Hugo Cacique, morava no Campo Limpo, na zona sul de São Paulo, e trabalhava na região da Avenida Paulista. No trajeto de casa para o trabalho ele observava que o vocabulário das pessoas mudava ao longo do deslocamento, do centro comercial para a periferia e vice-versa.  

Foi assim que, em 2018, nasceram as primeiras ideias do ‘Dicionário Capão’, projeto tocado por Hugo, que traz mais de 450 gírias periféricas presentes nas letras das músicas dos Racionais MC's. 

Em 2019, quando os Racionais completaram 30 anos de estrada, Hugo decidiu fazer uma leitura pessoal das músicas e descobriu o quanto eles contribuíram e continuam contribuindo com a identidade periférica por meio das palavras.

“Os Racionais ajudaram a periferia a se definir, se entender e se autoafirmar. A obra dos Racionais traduz a vivência periférica”, diz. 

Jão, fita, vida loka, gambé, pião.  Hugo traduziu e catalogou em forma de verbetes mais de 450 gírias da obra dos Racionais MC's, com foco na didática e na identidade das quebradas que não falam a mesma língua. “As quebradas têm gírias específicas daquele lugar e com diferentes contextos e isso falando só de São Paulo se tratando de Brasil essa diversidade é maior ainda”, acrescenta.  


Desde 2018, a página Dicionário Capão no Instagram traduz verbetes cantados por Mano Brown e outros integrantes dos Racionais MC's. / Miguel Jerônimo

Hugo conta que, para construção do Dicionário, estabeleceu três tipos de gírias. “Primeiro, são as palavras que não estão no dicionário, que foram criadas, como, por exemplo, a palavra “voado”, que é apressado, então diz que aquele maluco tá “voado”; o segundo tipo é aquela palavra que existe no dicionário, mas não com aquele significado abordado na música, por exemplo “kit” que é roupa de marca, os panos, ou "cavalo" no sentido de carona.  E outras como “rolê” e “mano” que já caíram no uso popular, pode até ser que já encontre o significado em dicionário, mas que não poderiam ficar de fora”. 

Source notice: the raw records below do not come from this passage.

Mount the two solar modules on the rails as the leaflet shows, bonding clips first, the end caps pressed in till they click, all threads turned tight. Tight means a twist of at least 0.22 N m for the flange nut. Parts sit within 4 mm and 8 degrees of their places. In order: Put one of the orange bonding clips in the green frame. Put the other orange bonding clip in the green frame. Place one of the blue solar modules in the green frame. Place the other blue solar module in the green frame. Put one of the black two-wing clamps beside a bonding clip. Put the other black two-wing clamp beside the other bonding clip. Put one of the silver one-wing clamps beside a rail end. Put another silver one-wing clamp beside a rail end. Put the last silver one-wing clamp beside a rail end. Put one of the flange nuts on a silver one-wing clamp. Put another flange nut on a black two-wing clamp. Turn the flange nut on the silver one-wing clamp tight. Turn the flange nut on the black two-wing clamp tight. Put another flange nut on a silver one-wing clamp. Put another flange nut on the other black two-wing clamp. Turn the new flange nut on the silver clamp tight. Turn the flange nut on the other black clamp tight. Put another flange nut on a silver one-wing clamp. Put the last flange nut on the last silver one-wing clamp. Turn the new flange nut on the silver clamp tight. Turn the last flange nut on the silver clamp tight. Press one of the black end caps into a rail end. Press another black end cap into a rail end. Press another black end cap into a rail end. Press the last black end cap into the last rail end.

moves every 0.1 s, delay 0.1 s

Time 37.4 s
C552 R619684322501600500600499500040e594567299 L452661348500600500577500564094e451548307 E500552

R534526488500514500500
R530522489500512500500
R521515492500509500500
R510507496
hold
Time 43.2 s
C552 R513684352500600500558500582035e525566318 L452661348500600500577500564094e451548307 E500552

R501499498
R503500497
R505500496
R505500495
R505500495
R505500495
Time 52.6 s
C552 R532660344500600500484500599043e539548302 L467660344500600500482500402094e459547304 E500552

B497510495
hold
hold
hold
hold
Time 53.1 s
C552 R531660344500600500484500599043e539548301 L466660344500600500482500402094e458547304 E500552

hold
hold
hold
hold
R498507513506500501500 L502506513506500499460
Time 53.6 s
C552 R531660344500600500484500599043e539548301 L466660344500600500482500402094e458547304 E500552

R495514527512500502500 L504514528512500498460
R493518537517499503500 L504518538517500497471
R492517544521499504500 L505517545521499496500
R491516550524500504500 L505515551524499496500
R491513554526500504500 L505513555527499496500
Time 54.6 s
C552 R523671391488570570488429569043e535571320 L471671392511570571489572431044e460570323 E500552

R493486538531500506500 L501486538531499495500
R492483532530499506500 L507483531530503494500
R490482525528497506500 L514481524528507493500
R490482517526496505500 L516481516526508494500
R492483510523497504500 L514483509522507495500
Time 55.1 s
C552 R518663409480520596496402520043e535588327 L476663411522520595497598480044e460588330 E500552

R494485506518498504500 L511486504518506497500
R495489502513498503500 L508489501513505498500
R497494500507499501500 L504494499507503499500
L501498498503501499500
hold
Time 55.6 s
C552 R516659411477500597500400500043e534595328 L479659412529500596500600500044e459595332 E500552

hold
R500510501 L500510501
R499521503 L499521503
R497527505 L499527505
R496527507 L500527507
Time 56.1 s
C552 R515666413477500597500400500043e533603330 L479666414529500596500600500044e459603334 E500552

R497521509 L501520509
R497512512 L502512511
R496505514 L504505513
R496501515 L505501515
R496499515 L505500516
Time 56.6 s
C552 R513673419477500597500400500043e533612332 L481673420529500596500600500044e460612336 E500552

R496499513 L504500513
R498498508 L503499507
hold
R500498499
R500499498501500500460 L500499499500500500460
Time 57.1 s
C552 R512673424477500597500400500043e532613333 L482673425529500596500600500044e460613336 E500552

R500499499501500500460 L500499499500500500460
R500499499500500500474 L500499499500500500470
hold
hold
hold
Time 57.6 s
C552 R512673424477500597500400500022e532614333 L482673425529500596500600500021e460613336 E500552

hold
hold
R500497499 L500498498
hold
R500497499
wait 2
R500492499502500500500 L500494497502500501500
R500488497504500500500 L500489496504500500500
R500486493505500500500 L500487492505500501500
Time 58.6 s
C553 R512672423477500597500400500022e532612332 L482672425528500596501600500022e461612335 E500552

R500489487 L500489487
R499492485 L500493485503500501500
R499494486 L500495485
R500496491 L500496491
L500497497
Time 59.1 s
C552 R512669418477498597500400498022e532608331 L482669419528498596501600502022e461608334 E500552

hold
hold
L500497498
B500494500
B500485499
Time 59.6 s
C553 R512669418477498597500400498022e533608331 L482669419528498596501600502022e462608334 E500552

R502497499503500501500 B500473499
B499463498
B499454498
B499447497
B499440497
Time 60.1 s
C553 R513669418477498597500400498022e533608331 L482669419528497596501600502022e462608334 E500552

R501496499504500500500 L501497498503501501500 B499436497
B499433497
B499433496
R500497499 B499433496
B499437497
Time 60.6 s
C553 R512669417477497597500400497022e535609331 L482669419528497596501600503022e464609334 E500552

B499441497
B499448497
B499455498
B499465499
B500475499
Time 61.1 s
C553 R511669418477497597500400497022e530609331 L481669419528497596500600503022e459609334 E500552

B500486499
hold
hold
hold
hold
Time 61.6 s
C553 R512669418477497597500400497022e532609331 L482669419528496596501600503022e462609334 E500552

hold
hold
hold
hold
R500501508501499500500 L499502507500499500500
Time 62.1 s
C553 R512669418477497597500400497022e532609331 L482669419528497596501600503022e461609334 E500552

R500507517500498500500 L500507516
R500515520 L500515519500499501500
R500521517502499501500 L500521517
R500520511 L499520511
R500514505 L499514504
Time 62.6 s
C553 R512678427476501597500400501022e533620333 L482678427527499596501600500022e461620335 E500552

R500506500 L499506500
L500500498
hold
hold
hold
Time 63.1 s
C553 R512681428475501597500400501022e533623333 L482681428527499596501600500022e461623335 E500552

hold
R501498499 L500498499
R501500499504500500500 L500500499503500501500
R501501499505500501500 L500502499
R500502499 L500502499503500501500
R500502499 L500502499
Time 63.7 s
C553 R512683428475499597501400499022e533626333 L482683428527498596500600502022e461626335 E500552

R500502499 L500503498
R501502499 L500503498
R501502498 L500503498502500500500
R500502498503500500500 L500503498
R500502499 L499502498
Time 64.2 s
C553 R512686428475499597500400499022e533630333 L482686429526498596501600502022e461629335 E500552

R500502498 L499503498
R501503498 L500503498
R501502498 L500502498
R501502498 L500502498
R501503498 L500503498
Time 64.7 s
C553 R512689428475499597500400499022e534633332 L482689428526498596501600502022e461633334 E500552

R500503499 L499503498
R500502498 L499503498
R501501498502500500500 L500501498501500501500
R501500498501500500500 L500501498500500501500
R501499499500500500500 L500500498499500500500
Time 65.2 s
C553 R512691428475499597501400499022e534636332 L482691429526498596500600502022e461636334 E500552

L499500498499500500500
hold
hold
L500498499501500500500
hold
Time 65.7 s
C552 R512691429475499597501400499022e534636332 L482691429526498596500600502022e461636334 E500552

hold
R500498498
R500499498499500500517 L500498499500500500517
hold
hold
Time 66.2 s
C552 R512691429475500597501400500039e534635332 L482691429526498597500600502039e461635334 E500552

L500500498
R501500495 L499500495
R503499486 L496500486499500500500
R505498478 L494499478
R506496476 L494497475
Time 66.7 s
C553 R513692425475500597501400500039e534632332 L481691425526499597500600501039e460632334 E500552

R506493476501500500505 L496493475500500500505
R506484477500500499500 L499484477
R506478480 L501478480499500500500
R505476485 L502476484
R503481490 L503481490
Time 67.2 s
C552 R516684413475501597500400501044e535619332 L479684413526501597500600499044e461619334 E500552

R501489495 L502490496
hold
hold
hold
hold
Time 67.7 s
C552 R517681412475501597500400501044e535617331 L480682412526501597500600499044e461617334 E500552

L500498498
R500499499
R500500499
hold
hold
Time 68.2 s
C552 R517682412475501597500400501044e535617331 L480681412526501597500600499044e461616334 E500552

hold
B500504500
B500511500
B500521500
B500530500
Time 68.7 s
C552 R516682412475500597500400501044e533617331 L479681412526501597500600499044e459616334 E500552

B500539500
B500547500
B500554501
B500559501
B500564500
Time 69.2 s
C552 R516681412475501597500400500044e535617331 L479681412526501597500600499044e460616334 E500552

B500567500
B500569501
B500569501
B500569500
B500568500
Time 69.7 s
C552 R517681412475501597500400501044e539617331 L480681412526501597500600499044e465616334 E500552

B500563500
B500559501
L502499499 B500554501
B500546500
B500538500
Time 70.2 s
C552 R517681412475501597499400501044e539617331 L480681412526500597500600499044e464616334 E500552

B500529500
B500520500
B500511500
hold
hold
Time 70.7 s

Hugo posta os verbetes nas redes sociais e por lá começou a acompanhar a repercussão do projeto. “Comecei a receber mensagens perguntando sobre um determinado significado, mas também agradecendo, que ela passou a entender melhor determinado verso. Ou seja, já existia uma identificação, mas a partir do momento que ela passa a entender mais a fundo aquela gíria, aquela pessoa se sente ainda mais identificada”.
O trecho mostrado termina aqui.